But there is another ground upon which plaintiff's recovery may be defeated. If defendant can be sued upon the alleged contract there is no way of determining with any certainty in law how the Interstate Commerce Commission would have decided the case, if it had been properly constituted before it and diligently prosecuted by the defendant carrier, in behalf of the plaintiff, if such a proceeding would have been permitted by the commission at all. It is a judicial question, and there is no way of foreseeing or foretelling what the decision would have been, or of knowing in advance what would be its conclusion, whether in favor of the shipper or the carrier. It may have ordered reparation to be made, or it may have refused to do so, in the exercise of its own judgment as to the law and merits of the case. There is no possible way, therefore, of telling beforehand whether there would be any order for reparation or for the return of a part of the money paid on the freight charges. It would be highly unseemly for a court to foretell its own opinion of a case and what *Page 236 the decision would be if it were brought before it, and no respectable court would do such a thing, nor should any such wrong be imputed to it. Even if it should do so its opinion could be changed when the facts are developed, at any time before the decision, and it would be its duty to change it. So we are unable to say, in advance of a decision, whether the plaintiff would sustain any damages. They are, therefore, too uncertain and speculative to be safely estimated. Machine Co. v. Tobacco Co.,141 N.C. 284; Wilkinson v. Dunbar, 149 N.C. 20; Hardware Co. v. Buggy Co.,167 N.C. 423; Coles v. Lumber Co., 150 N.C. 183. We need not decide the question, which has been raised, whether there is any consideration for the contract, apart from its illegal nature and the uncertainty as to any loss from a breach of it.
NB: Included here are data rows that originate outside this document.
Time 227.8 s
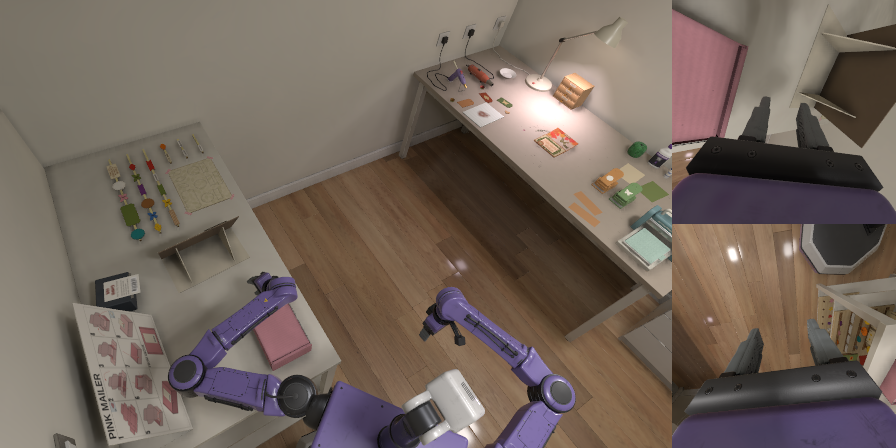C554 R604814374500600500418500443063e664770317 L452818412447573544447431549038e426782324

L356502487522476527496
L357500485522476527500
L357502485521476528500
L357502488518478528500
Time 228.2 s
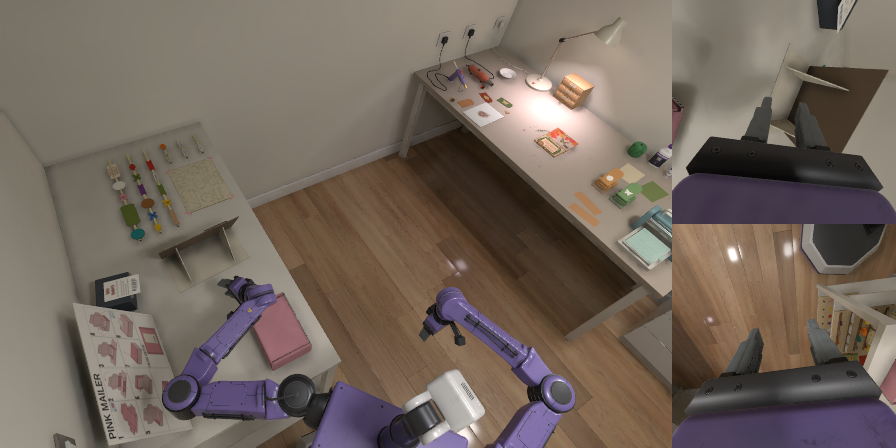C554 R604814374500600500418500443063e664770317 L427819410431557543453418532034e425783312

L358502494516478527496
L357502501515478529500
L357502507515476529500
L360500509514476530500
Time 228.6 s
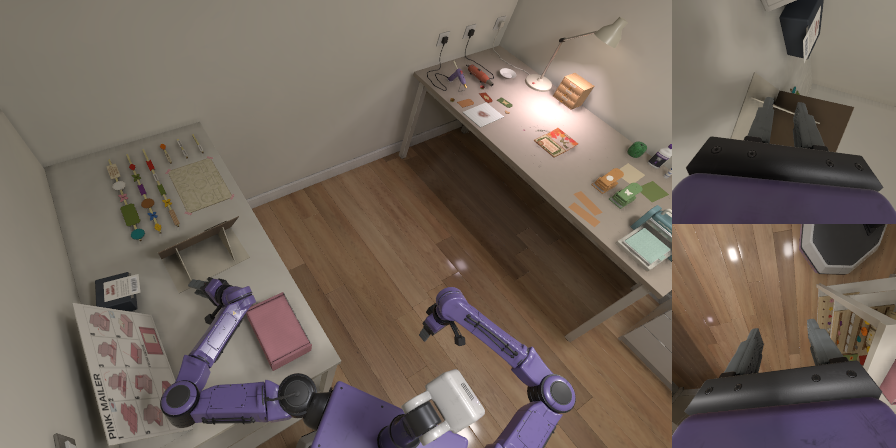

But the principal ground of decision is that the tendency of such a contract, and its probable if not inevitable effect, would be to violate one of the important provisions of the Interstate Commerce Act, the one against rebates and discrimination among shippers, which was enacted to protect them and the public against such unfair and collusive agreements.

The motion for a nonsuit should have been sustained, and for this error we reverse the judgment and order the action to be dismissed.

Reversed.

Cited: In re Utilities Company, 179 N.C. 162; R. R. v. Paving Co.,228 N.C. 97.